LONDON, Sept 5 (Reuters) - A €1bn-equivalent financing backing Caisse de dépôt et placement du Québec’s (CDPQ) acquisition of a significant minority stake in French medical diagnostics company Sebia has launched for syndication, banking sources said.
The Canadian institutional asset manager agreed to buy the 46% stake from private equity firms Astorg Partners and Montagu Private Equity, it was announced on August 10.
Nomura is leading the financing, having bagged a lucrative sole bookrunner role, which will back the acquisition and refinance €460m and US$195m of existing term loan B debt.
The financing includes a €620m seven-year term loan B and a US$225m seven-year term loan B, as well as a €185m eight-year holdco PIK facility.
There is also a €20m revolving credit facility.
Pricing is set to emerge at a bank meeting on September 11 and investors have been asked to commit to the deal by September 22.
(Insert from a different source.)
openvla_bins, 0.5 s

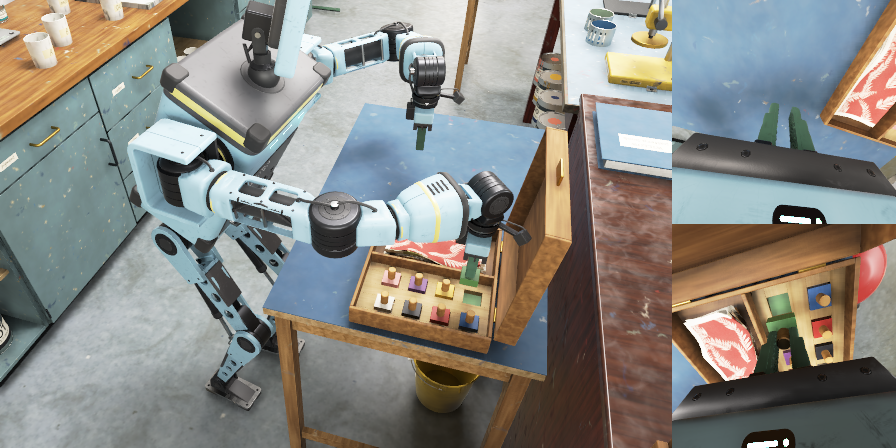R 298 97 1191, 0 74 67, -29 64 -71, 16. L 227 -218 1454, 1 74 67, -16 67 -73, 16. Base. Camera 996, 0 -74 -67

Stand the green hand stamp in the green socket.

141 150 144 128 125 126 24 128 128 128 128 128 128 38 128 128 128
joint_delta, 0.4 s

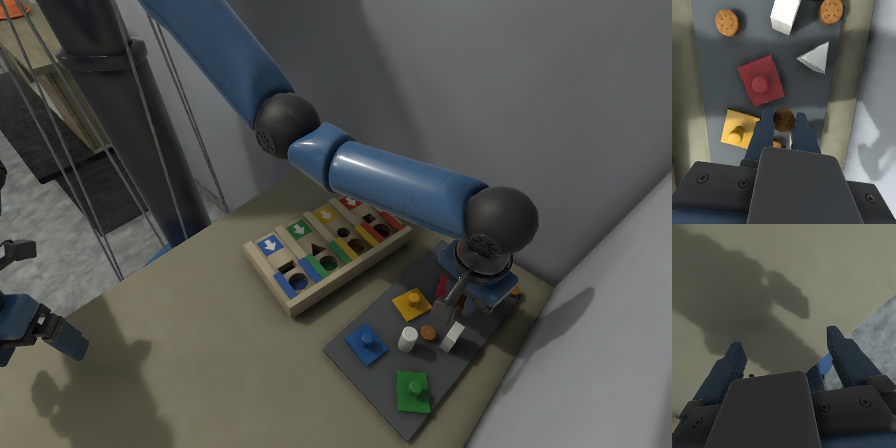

Sebia last tapped the loan market in December 2016 when it raised a €200m-equivalent add-on term loan, due December 2021.
The add-on was split between an €88.5m tranche, paying 350bp over Euribor with a 0% floor and a US$124m tranche, paying 325bp over Libor with a 1% floor. Both loans allocated at par. At the same time, Sebia repriced existing debt in line with the add-on.